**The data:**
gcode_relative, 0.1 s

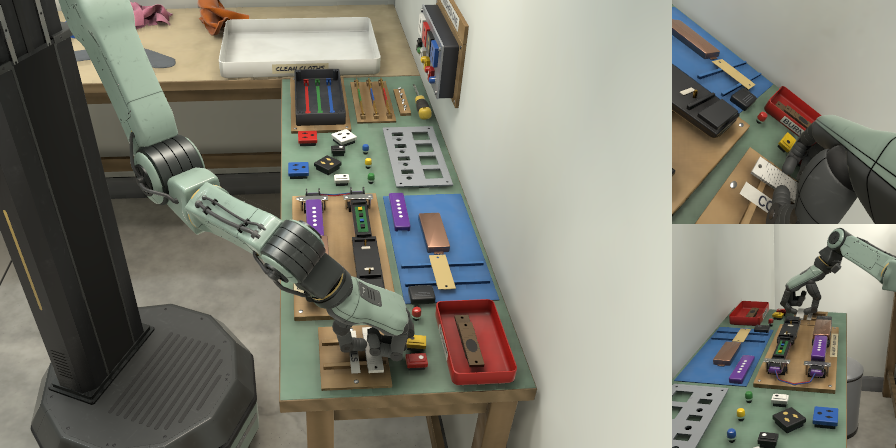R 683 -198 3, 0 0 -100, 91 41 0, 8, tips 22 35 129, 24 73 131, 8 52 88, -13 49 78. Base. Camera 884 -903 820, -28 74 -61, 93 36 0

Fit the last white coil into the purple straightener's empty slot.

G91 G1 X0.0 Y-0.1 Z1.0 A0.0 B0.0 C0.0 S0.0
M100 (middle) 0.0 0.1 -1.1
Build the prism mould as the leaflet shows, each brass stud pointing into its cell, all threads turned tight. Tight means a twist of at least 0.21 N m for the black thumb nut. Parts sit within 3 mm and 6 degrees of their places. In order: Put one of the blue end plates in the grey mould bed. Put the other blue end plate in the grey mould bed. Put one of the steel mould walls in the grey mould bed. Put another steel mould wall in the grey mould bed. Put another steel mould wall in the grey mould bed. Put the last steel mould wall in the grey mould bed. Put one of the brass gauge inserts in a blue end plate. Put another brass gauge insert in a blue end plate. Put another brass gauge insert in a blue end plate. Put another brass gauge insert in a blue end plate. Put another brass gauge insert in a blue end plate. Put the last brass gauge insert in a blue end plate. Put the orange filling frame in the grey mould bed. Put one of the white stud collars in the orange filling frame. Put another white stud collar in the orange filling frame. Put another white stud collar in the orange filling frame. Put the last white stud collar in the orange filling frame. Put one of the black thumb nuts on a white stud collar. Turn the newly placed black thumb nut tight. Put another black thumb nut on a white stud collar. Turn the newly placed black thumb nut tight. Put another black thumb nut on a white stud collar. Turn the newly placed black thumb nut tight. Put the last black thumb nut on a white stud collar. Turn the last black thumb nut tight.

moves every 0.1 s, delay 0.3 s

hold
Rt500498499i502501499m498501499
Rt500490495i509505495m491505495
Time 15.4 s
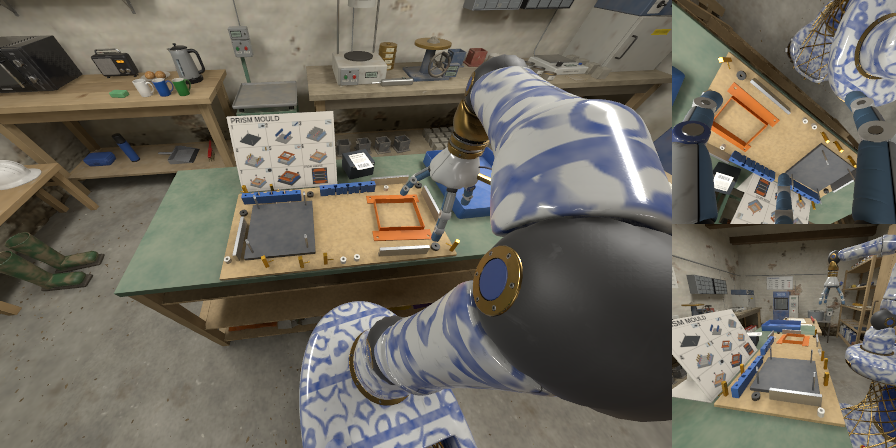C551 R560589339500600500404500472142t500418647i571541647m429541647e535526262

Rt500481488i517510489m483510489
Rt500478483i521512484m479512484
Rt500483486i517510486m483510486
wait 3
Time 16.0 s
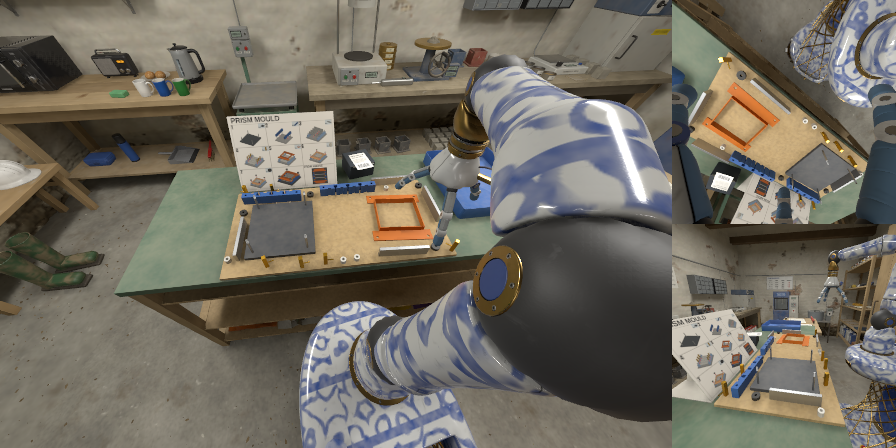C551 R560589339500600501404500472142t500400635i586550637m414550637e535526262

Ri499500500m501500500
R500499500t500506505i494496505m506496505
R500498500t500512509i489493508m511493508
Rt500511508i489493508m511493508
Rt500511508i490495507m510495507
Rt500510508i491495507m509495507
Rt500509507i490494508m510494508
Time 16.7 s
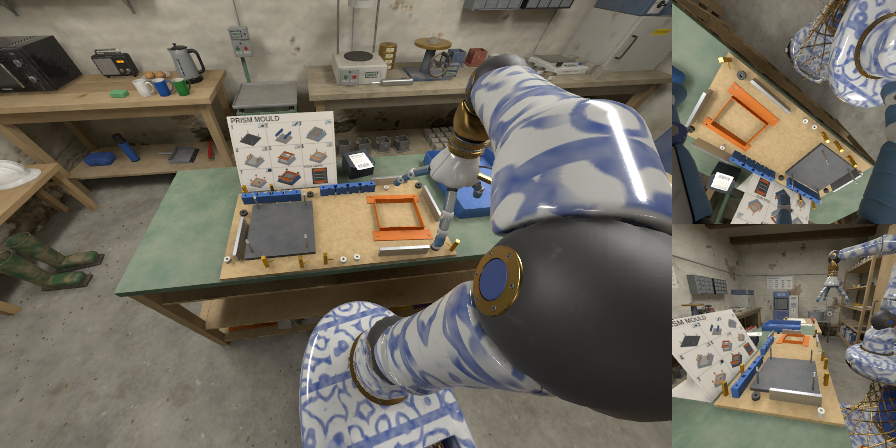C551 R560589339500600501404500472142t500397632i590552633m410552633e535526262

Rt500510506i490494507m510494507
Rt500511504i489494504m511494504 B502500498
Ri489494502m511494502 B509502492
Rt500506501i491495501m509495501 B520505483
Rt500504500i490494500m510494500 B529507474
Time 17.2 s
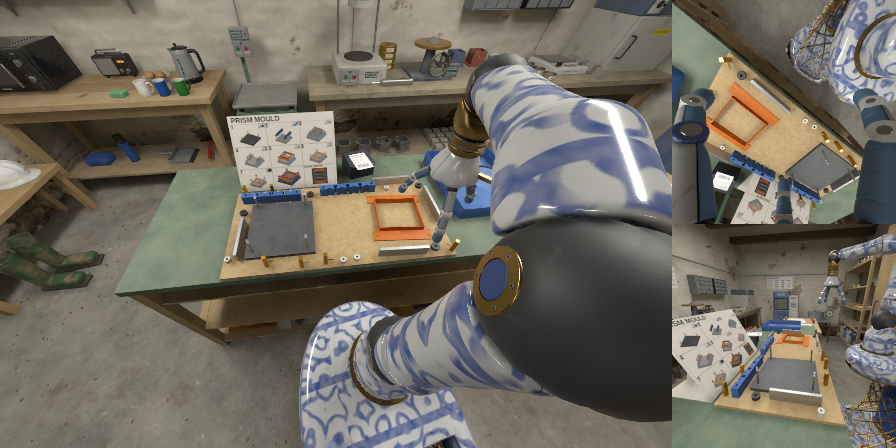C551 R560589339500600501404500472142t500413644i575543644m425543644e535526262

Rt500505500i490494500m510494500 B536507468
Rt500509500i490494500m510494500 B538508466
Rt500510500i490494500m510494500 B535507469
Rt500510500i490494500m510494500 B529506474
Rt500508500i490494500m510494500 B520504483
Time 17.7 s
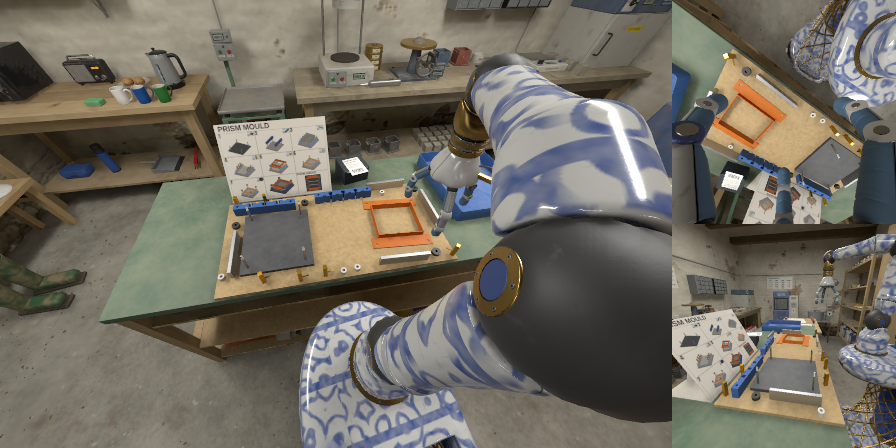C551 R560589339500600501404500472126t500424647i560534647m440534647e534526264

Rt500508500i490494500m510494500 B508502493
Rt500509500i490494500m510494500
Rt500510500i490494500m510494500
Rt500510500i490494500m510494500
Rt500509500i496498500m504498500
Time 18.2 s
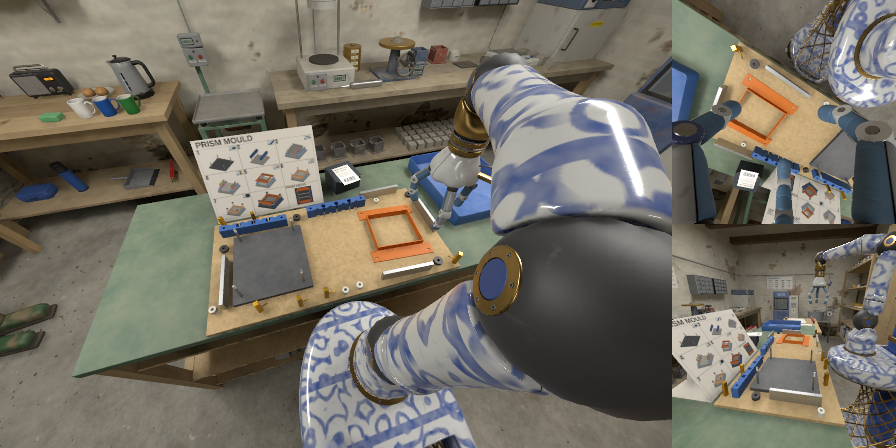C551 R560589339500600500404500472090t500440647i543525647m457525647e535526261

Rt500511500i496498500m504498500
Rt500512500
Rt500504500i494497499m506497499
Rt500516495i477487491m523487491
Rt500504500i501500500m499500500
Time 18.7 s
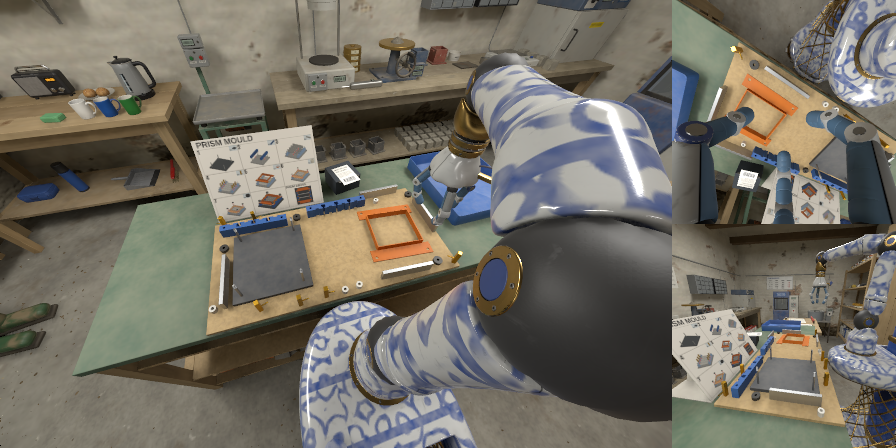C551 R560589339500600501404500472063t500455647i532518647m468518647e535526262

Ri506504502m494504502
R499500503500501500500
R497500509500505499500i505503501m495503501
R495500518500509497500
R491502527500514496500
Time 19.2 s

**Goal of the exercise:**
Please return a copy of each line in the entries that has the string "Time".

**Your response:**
Time 15.4 s
Time 16.0 s
Time 16.7 s
Time 17.2 s
Time 17.7 s
Time 18.2 s
Time 18.7 s
Time 19.2 s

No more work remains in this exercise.